Crítica | Cinema

Dançando no Silêncio

Cicatrizes

(Houria , AGL, 2022)
Nota  
  • Gênero: Drama
  • Direção: Mounia Meddour
  • Roteiro: Mounia Meddour
  • Elenco: Lyna Khoudri, Rachida Brakni, Hilda Amira Douaouda, Nadia Kaci, Meriem Medjkane, Zahra Manel Doumandji, Sarah Handi, Camila Halima-Filali
  • Duração: 93 minutos

‘Gloria’ é uma canção italiana de 1979, de Umberto Tozzi, que em 1982 ganhou uma versão em inglês gravada por Laura Branigan. Incontáveis vezes ‘Gloria’ foi incluída em trilhas sonoras de filmes, mas creio que a primeira vez foi em Flashdance, quando a personagem de Cynthia Rhodes faz uma apresentação desastrosa de patinação do gelo ao som da canção. Essa cena, a mais triste do sucesso de Adrian Lyne, ecoa no espectador quando a voz de Tozzi ressoa em Dançando no Silêncio, estreia dos cinemas desta semana. Houria é uma jovem bailarina que, após uma sucessão de tragédias, é avisada que não pode mais dançar; quando a canção toca, nos recordamos que algumas pessoas são marcadas pela impossibilidade de se tornar o que gostariam de ser, então elas partem para ser o que nasceram para ser. 

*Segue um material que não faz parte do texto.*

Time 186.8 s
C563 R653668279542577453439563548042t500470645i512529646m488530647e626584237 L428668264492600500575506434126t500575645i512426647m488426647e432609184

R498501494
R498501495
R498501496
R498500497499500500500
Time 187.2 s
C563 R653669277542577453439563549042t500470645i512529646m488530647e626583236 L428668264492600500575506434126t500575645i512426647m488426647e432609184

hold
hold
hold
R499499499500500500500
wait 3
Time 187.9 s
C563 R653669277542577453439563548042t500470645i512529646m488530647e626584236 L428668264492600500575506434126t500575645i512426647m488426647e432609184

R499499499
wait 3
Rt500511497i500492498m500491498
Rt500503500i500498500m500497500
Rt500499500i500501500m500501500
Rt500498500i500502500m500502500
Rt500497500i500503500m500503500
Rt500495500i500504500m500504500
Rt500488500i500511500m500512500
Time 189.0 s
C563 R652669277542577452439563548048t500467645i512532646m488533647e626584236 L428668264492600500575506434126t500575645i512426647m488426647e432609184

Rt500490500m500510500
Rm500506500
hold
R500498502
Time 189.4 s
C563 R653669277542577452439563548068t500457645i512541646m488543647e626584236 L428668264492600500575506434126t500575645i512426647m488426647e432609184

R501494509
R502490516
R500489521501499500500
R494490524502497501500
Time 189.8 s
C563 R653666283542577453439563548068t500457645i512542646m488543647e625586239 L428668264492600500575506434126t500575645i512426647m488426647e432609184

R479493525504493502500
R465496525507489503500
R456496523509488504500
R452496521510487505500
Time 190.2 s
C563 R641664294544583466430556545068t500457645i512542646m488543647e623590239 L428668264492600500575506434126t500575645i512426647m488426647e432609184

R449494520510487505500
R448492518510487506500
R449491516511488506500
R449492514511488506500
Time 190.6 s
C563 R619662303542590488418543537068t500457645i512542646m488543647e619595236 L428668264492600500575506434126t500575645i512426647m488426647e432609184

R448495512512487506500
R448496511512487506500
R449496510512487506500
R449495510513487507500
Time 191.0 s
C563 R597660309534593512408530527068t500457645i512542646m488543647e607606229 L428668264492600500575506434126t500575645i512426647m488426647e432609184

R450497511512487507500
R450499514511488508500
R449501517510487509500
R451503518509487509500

Há quatro anos, Mounia Meddour surgiu com seu terceiro filme, uma pedrada chamada Papicha, que nos introduziu a esse colosso chamado Lyna Khouri. Diretora e atriz agora retornam aos cinemas em Dançando no Silêncio, e mostram que essa parceria ainda tem potencial para nos entregar material de grande impacto. Esse novo não tem a mesma proporção do anterior, mas o que o elenco faz e a sensibilidade da diretora em viabilizar questões femininas tão prementes, ao mesmo tempo em que varre a história da Argélia, é comovente. Mesmo com uma estrutura mais reconhecível, é o tratamento conjunto que acaba por nos conectar ao que está sendo contado, reverberando o emocional de um espectador mais sensível. 

Dançando no Silêncio
Divulgação

Não existe uma regra básica para o envolvimento com uma obra, mas existe um conjunto de fatores que pode vir a influenciar uma possível conexão. O trabalho dos atores com certeza é um deles, mas diriam críticos mais acadêmicos que isso não define autoria. Eles têm razão, esse é um trabalho que compete aqui a Meddour, que está muito melhor diretora que roteirista, dessa vez. Porém Dançando no Silêncio tem sua força vital no que é feito emocionalmente pelo grupo liderado por Khoudri, assessorada brilhantemente por Rachida Brakni e Hilda Amira Douaouda, respectivamente a mãe e a melhor amiga da jovem mutilada. Todo o grupo representa em cena uma força dramática sempre equilibrada para o alto, que não deixa a responsabilidade de toda a dramaturgia exclusivamente nas mãos de sua autora; essa autoria quase é concebida coletivamente, na sua essência.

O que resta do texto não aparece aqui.